Questo perché pensiamo di dovercela cavare noi, se vogliamo sopravvivere. Invece se ci sentissimo figli di Dio, amati da Lui, allora tutto cambierebbe. Allora ci sarebbe la consapevolezza della propria dignità (“sono figlio di Dio”, “sono figlia di Dio”) e della conseguente forza interiore anche in situazioni estreme: in carcere, senza niente, picchiato, affamato, assetato, … Ci sono testimonianze di questo. Anzi in queste situazioni estreme, invece di chiuderci in noi stessi e di procurarci da vivere a scapito di altri, si può persino diventare capaci di amore, di perdono, di altruismo (anche di convertire i carcerieri e i persecutori).

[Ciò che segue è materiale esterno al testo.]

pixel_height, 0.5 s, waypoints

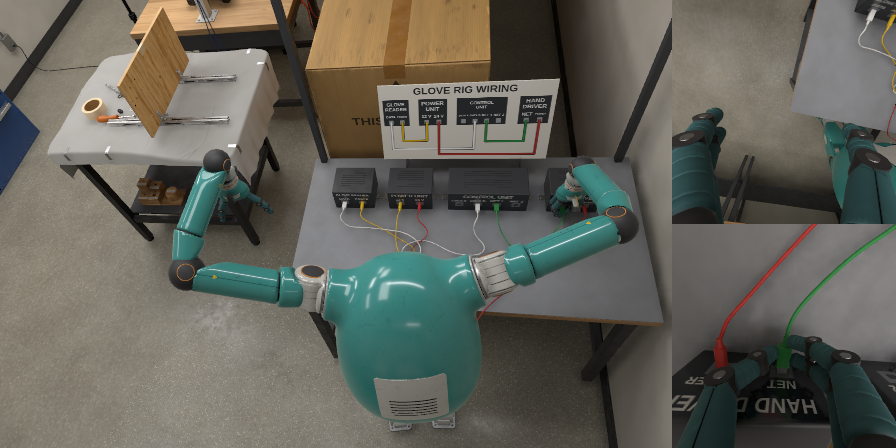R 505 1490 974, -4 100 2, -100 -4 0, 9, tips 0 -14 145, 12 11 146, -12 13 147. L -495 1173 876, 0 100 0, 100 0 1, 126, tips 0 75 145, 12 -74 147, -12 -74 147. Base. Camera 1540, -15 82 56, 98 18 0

Tutto ciò non è facile. Neppure nelle situazioni non estreme, in quelle normali, le nostre. Tutti spontaneamente ci teniamo alle nostre cose e non solo ai soldi, ma al nostro tempo, ai nostri affetti, al nostro prestigio… Che cosa ci può aiutare a cambiare? La grazia, lo Spirito Santo che ci attesta che siamo figli di Dio, che la nostra vita è in mano al Signore qualunque cosa ci succeda, che non dobbiamo spasmodicamente pensare a noi stessi perché c’è Lui che pensa a noi, e che quanto abbiamo ricevuto da Lui possiamo condividerlo come gli altri condividono con noi quello che sono e che hanno (chi può dire che solo dà e non riceve invece tantissimo di più? E’ una testimonianza comune di chi fa attività di volontariato o caritativa per gli altri: si riceve più di quello che si dà …). Occorre chiedere l’intercessione di san Lorenzo questo. Non tanto per diventare martiri, ma per entrare in questa logica di chi si sente amato e per questo può amare.

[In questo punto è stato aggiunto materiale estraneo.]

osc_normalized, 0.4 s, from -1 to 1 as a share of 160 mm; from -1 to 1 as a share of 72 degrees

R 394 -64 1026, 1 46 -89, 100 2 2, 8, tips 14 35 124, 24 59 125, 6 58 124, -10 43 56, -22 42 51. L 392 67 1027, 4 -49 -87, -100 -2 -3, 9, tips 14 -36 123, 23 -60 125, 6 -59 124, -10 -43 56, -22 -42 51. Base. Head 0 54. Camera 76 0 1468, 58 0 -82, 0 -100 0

La cosa vale anche a livello comunitario. Una comunità che cerca in sé le risorse per la sua sopravvivenza può sottolineare più del necessario la sua identità, può chiudersi, può sentirsi in competizione con gli altri, persino minacciata dagli altri, … Se invece sa di essere dono del Signore, se come comunità cristiana sa di essere frutto della Parola e dell’Eucaristia, allora tutto cambia. Diventa comunità aperta, accogliente, attenta, collaborativa, ecc. e ci guadagna (perché anche a livello comunitario ci si guadagna ad aprirsi e a essere generosi).

Una bella sfida per la comunità di Ronchi, ma in genere per le nostre comunità, per l’Italia e per l’Europa che si illude di risolvere i problemi chiudendosi e respingendo (ovviamente i problemi ci sono, sono complessi ed esigono tanta pazienza, saggezza e tempo, ma bisogna scegliere l’impostazione giusta e non incamminarsi su strade suicide).

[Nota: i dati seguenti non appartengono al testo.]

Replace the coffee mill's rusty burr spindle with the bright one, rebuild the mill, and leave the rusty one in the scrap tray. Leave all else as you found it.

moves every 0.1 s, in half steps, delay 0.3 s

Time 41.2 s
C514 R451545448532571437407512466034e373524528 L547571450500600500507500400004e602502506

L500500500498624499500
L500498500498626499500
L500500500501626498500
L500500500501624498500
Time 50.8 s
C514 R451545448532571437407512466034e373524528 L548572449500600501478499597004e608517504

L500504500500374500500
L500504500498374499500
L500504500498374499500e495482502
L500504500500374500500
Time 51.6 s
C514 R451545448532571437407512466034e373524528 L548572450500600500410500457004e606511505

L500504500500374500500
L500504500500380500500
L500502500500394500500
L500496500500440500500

San Lorenzo ci aiuti allora, a livello personale e comunitario, a sentirci amati e proprio per questo capaci di amare. Del resto – ed è la prima pagina della Bibbia che ce lo dice – se siamo stati creati a immagine e somiglianza di Dio e se Dio è amore, il miglior modo per vivere l’istinto di sopravvivenza, per realizzarci, è amare a costo anche di fatiche e di sofferenze, ma con la forza, la grazia e la gioia che lo Spirito Santo assicura a tutti cristiani e non solo ai martiri.